A better pitch is more concrete:

"We will automate one repetitive workflow. You will be able to see every tool the agent used, every workflow it triggered, whether a human approved it, and what changed. If something goes wrong, we can replay the receipt."

That is less flashy, but it is more believable.

MCP makes the integrations less brittle. Workflow tools make the actions repeatable.
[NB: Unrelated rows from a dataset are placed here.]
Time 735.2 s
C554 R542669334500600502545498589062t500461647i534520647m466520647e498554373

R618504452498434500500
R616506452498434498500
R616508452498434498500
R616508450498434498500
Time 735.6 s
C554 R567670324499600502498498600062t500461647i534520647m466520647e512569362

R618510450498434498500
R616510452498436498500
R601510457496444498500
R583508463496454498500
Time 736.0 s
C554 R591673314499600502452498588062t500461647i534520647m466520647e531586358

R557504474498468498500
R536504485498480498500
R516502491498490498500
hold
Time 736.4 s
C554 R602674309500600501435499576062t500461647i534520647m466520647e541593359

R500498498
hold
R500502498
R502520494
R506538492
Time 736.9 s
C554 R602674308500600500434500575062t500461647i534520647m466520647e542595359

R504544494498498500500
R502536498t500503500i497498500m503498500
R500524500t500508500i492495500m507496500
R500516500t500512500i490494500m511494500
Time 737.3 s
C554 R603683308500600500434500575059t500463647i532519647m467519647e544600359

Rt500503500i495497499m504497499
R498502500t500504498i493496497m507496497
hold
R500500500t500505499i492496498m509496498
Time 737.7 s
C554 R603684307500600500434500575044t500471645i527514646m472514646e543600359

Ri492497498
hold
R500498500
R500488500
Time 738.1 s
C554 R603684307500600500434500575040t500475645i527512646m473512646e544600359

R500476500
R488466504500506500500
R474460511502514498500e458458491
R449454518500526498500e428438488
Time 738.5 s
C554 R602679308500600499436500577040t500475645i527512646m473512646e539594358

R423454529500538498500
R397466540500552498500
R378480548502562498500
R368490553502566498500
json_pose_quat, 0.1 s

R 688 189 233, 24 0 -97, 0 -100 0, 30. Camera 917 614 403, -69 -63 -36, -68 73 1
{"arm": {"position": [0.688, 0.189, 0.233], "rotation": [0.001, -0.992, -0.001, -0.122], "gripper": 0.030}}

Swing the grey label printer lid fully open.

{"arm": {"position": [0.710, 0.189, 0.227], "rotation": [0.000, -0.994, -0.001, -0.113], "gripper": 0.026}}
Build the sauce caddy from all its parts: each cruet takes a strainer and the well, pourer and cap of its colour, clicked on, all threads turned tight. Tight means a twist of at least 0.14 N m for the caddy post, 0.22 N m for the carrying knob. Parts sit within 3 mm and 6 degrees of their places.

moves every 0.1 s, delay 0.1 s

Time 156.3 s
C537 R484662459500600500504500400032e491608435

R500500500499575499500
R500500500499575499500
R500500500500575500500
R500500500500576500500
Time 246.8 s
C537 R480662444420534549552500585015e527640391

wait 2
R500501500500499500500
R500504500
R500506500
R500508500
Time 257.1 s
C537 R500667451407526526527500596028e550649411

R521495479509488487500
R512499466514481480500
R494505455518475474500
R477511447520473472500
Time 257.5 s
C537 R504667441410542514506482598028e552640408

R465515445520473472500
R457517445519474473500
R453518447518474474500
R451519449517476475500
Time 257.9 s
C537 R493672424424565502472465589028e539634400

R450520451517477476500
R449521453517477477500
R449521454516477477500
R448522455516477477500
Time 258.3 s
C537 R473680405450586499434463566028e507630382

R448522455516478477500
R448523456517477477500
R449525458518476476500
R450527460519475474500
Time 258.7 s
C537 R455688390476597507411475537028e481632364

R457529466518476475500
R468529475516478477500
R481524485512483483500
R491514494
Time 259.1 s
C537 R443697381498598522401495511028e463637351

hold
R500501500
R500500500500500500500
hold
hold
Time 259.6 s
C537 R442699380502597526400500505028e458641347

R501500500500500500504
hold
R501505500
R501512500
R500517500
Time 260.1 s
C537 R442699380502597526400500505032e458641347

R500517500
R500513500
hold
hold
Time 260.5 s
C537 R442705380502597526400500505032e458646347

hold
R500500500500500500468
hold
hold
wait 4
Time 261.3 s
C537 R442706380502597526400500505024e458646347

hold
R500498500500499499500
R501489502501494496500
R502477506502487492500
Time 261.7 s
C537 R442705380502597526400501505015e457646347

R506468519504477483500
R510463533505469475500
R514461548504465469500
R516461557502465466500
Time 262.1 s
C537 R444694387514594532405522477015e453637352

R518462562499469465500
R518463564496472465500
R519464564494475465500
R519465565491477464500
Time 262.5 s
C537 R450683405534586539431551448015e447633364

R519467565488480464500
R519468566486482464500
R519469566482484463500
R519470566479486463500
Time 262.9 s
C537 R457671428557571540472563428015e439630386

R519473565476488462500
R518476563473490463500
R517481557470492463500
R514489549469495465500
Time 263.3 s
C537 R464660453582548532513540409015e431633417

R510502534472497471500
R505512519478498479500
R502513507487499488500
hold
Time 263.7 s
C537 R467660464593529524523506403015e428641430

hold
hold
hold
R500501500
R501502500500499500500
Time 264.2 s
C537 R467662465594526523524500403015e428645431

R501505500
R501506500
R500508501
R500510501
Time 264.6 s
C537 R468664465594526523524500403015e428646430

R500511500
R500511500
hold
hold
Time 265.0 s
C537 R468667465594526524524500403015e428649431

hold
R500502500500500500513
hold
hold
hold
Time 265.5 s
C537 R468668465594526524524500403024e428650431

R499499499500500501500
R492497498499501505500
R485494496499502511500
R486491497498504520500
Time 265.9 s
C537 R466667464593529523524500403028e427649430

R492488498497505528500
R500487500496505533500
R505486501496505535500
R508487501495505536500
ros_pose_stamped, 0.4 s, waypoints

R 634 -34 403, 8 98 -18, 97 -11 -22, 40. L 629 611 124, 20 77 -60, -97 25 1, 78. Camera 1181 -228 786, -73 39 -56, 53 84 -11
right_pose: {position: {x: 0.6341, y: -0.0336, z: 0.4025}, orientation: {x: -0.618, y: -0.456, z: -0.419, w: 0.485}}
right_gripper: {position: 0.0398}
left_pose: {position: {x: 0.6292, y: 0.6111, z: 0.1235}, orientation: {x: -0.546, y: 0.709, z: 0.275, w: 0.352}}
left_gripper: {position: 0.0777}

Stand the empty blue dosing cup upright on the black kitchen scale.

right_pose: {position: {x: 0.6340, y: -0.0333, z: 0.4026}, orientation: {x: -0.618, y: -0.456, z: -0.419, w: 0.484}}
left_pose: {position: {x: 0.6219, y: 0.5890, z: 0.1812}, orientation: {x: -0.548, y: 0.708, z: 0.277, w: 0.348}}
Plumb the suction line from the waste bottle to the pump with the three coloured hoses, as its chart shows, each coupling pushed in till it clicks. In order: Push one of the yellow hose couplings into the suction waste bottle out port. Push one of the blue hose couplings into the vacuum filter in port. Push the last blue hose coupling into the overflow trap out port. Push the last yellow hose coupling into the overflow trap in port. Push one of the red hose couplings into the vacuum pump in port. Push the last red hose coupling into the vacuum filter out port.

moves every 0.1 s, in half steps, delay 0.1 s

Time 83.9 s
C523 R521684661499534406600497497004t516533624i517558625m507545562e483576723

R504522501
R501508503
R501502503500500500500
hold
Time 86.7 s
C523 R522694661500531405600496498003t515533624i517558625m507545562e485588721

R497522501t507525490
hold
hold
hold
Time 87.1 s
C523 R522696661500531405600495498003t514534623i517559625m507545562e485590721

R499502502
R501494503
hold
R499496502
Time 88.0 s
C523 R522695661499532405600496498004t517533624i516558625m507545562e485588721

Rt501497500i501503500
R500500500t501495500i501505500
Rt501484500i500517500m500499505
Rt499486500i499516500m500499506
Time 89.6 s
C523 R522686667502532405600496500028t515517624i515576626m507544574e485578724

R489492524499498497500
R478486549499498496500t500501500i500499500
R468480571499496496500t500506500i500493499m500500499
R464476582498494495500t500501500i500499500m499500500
Observability makes the whole thing accountable.

That combination is the difference between a clever prototype and a service you can charge for every month.

Source notes

Model Context Protocol documentation: MCP is an open-source standard for connecting AI applications to external systems such as data sources, tools, and workflows. https://modelcontextprotocol.io/docs/getting-started/intro
OpenTelemetry GenAI semantic conventions: OpenTelemetry maintains GenAI conventions alongside standard tracing conventions, including GenAI spans and MCP-related areas in the semantic convention registry. https://opentelemetry.io/docs/specs/semconv/gen-ai/
CNCF / Jaeger: Jaeger is evolving to trace AI agents with OpenTelemetry. https://www.cncf.io/blog/2026/05/26/how-jaeger-is-evolving-to-trace-ai-agents-with-opentelemetry/
n8n: AI workflow automation combines AI decision/generation with standardized workflows, with tools like n8n positioned for flexible automation. https://blog.n8n.io/best-ai-workflow-automation-tools/
DynamicMCPProxy: a dynamic MCP gateway that now includes security-first JSONL receipts and optional OpenTelemetry export. https://github.com/HappyMonkeyAI/DynamicMCPProxy
Social trend signal: X search on 2026-07-04 showed live discussion around MCP, n8n, Ollama, and tool routing for practical small-business automation.